A TUI that writes itself — and refuses to let itself get worse.
Context Pilot is a Rust TUI built entirely by an AI agent, running inside itself. The AI writes the code, the TUI provides the environment, and a fortress of constraints ensures that every change makes the codebase better — never worse. There is no separate development environment. The tool is the workshop.
This is not a demo. It's not a prototype. It's a ~47,000-line Rust project across 18 crates, maintained at a level of static analysis discipline that most hand-written projects never achieve. The AI agent that develops it operates under rules so strict that the interesting question stopped being "can AI write code?" and became "what happens when AI writes code under mass constraints, using the very tool it's building?"
The answer turns out to be deeply satisfying.
Rust's type system is a gift — but only if you actually use it. Context Pilot runs under 961 active clippy and rustc lints: 945 at forbid level (cannot be overridden, even locally), 16 at deny. These aren't defaults.

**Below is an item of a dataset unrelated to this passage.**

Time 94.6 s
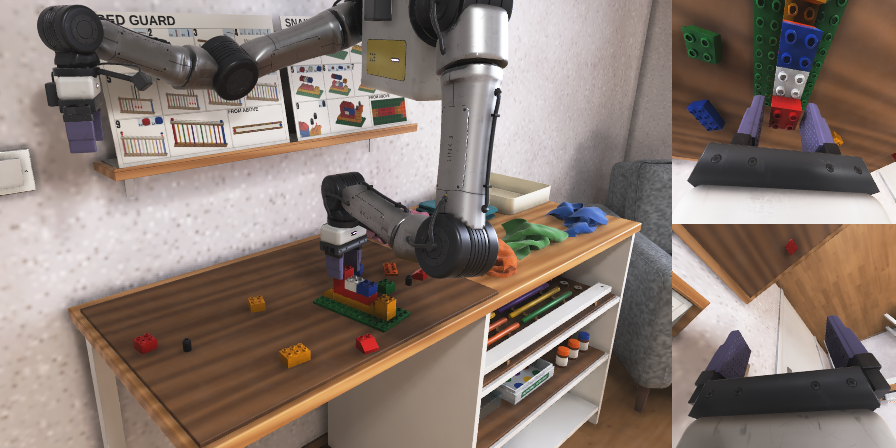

Each one was individually adopted, every violation hunted down and fixed, and the entire configuration sealed behind a cryptographic hash chain that requires a human password to modify.
The result: the compiler catches almost everything. The AI agent can't silently weaken a lint, can't add a #[allow(...)] (banned), and can't suppress a warning without registering it in a YAML exception file that itself is protected by the chain.

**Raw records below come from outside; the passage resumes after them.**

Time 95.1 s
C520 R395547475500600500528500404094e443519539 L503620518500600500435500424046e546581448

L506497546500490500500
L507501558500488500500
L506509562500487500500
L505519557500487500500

Across the entire codebase, only 6 #[expect] annotations remain — each one individually justified, reviewed, and registered.
Protected files — lint configuration, CI scripts, formatting rules, the exception registry — are guarded by an append-only hash chain. Each entry links to the previous one via SHA-256, salted with a password only the human maintainer knows.
To verify integrity: run one command. To review a PR: check that the chain file was only appended to — never modified. The math does the rest. No trust required. No deep file diffs. A fully trustless review system for the parts of the codebase that matter most.
The AI agent that develops this project cannot update the chain. It doesn't know the password. It can write code, run tests, fix lints — but it cannot lower the bar. That asymmetry is the entire point.
Every Rust file is capped at 500 lines. Every directory at 8 entries. These aren't guidelines — they're enforced by CI scripts that fail the build. When a file grows too large, the correct response isn't to raise the limit. It's to decompose.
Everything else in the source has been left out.